Reading about the ownership of land on which a new courthouse is going to be built in Pikeville, I just get weary. Some of it is owned by state Supreme Court Justice Will T. Scott and members of his family.

Then there was a companion story in The Herald-Leader, which said the son of Chief Justice Joe Lambert is on the payroll of a firm that’s been the financial adviser on 70 percent of the new courthouses built across Kentucky between 1998 and 2006. I read that too, and it made me weary.

This isn’t major corruption. It’s isn’t state Treasurer “Honest Dick” Tate absconding to Brazil with $250,000. It isn’t the Earle Clements dump truck deal. It isn’t BOPTROT.

It’s just more of the same old cozy stuff that has robbed Kentucky government of its credibility, as long as I can remember.

It’s the kind of thing that has, in particular, convinced Eastern Kentucky folks for generations that their local courts and judges are open to influence, if not downright captive of powerful local interests.

Scott waved away questions about the Pikeville property, insisting there’s no conflict of interest because he didn’t even want to sell it.

Let’s see now, according to the story by Brandon Ortiz, in 1996 Scott and his mother bought what is now his office in Pikeville, from relatives, for $150,000. Betty Scott gave her son her interest in two subsequent deed transfers. The local PVA put the property’s value at $150,000 in 2004.

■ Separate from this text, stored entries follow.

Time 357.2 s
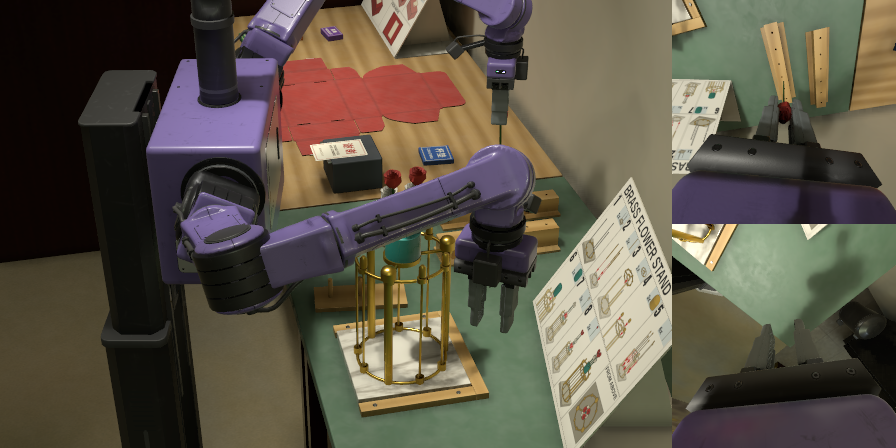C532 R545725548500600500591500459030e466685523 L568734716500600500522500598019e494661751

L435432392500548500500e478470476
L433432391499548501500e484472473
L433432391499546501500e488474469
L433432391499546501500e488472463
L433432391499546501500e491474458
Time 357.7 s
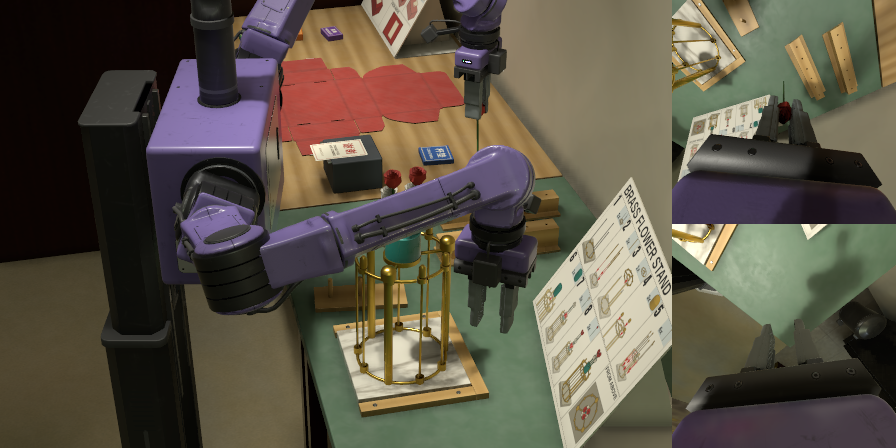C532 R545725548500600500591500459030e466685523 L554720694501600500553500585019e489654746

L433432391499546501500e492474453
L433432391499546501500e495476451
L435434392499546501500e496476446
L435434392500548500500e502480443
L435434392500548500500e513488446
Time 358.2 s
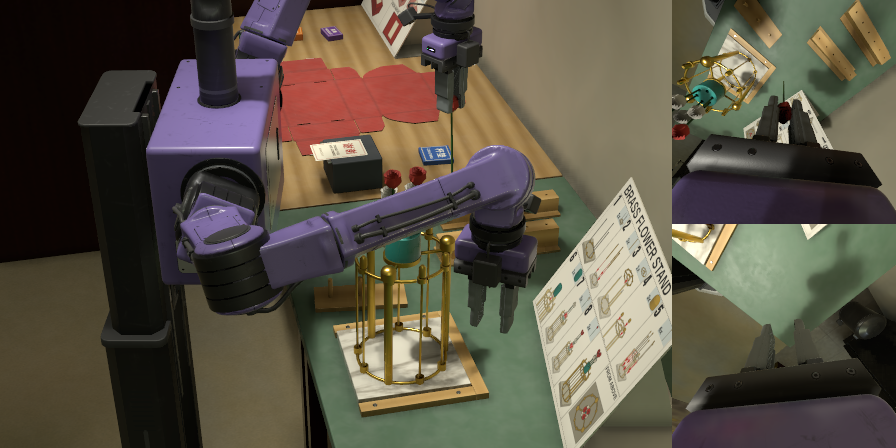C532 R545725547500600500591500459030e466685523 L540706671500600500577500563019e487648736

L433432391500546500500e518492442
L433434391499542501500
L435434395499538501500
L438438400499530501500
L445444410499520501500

Scott told Mr. Ortiz that, despite the fact he doesn’t want to sell, he’ll accept the offer of $360,000.

Big of him. Chief Justice Lambert has called the building of all those new courthouses his “greatest legacy.” But that brings up another tiresome aspect of this situation: Pikeville is getting a new courthouse, even though the current facility is only 17-plus years old.

Kentuckians get tired of public spending that doesn’t seem to get the job done. In this instance, taxpayers shelled out $7.3 million in 1990 for a combination jail/courthouse in Pikeville, but it’s already a shabby relic.

Circuit Judge Eddie Coleman explains that it was poorly built. The Lexington newspaper offered this rundown of Coleman’s complaints: The walls and foundations are cracked, the roof leaks and there are heating and air conditioning problems. In addition, the building is no long big enough to handle growing caseloads … It also does not meet current security standards … Parties, witnesses and court personnel all use the same entrances and elevators … And you must go through the jail to get to the current courthouse.”

Nobody noticed these layout problems back in 1990? Nobody thought it was necessary to plan for growth? Nobody checked the construction, to see that it was going to hold up for at least a few years?

Sigh.

Kentuckians yearn for at least a minimum of competence and forethought in pursuit of public policy. And they certainly want at least the appearance of fairness and independence in the justice system.

It’s not really the big scandals that erode public confidence in government, or that promote cynicism and, ultimately, indifference. It’s the slow accretion of compromise … the piling up of little copouts and cozy arrangements … the winks and nods and knowing smiles.